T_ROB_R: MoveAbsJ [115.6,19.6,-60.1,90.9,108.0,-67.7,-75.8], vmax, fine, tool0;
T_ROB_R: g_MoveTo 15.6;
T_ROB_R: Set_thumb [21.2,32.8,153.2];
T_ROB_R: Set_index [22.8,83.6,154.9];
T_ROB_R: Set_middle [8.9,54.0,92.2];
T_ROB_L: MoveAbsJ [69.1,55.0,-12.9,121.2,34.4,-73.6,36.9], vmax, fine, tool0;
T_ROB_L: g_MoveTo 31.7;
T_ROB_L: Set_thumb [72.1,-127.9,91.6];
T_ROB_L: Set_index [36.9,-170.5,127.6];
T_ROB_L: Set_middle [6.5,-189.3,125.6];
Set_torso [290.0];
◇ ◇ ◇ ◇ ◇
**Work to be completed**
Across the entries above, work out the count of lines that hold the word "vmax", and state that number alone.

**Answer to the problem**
2